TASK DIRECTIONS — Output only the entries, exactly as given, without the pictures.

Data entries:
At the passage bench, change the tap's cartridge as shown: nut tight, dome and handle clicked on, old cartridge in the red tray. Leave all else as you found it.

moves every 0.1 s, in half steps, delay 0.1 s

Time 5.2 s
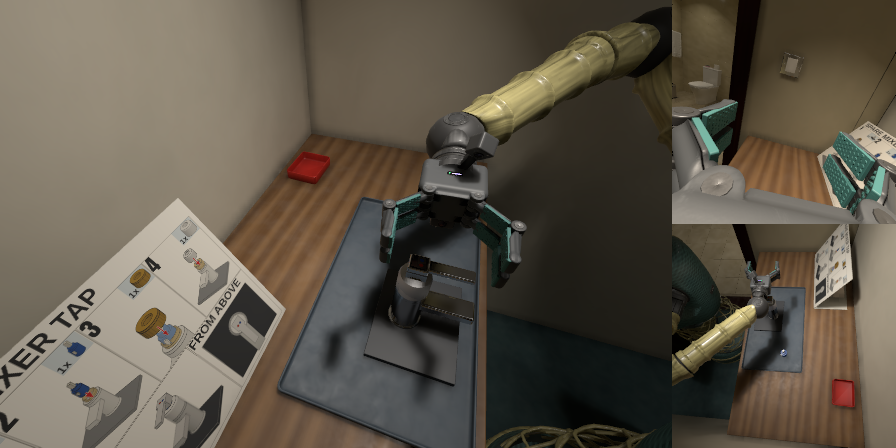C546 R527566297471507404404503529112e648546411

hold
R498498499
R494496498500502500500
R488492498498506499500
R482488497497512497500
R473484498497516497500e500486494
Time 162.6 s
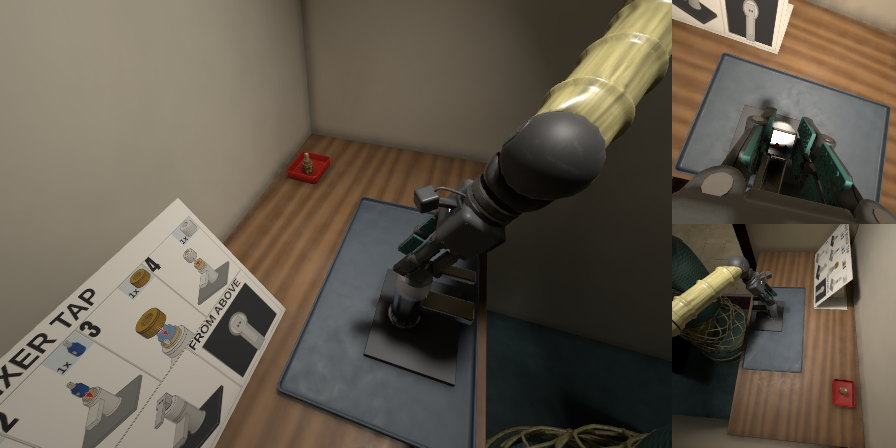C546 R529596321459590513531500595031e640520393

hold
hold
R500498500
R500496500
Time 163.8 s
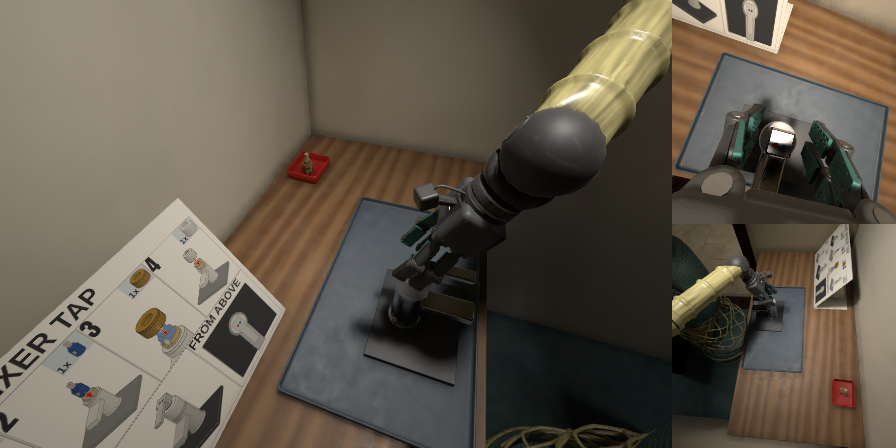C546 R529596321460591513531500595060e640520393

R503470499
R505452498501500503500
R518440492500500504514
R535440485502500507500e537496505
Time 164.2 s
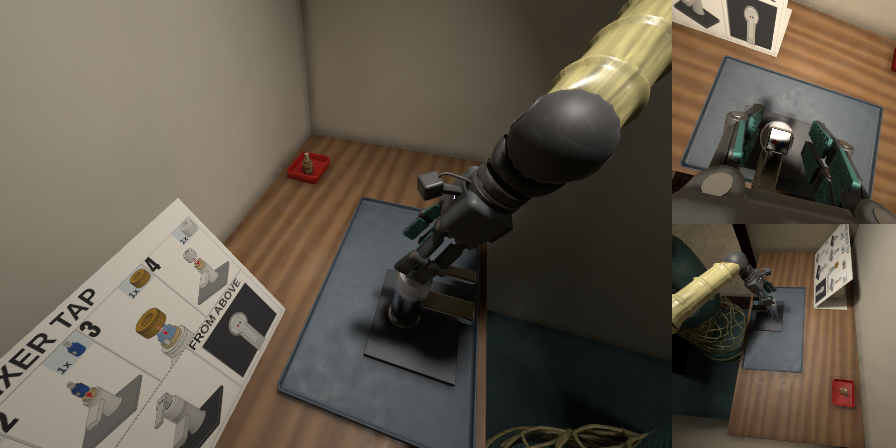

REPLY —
At the passage bench, change the tap's cartridge as shown: nut tight, dome and handle clicked on, old cartridge in the red tray. Leave all else as you found it.

moves every 0.1 s, in half steps, delay 0.1 s

Time 5.2 s
C546 R527566297471507404404503529112e648546411

hold
R498498499
R494496498500502500500
R488492498498506499500
R482488497497512497500
R473484498497516497500e500486494
Time 162.6 s
C546 R529596321459590513531500595031e640520393

hold
hold
R500498500
R500496500
Time 163.8 s
C546 R529596321460591513531500595060e640520393

R503470499
R505452498501500503500
R518440492500500504514
R535440485502500507500e537496505
Time 164.2 s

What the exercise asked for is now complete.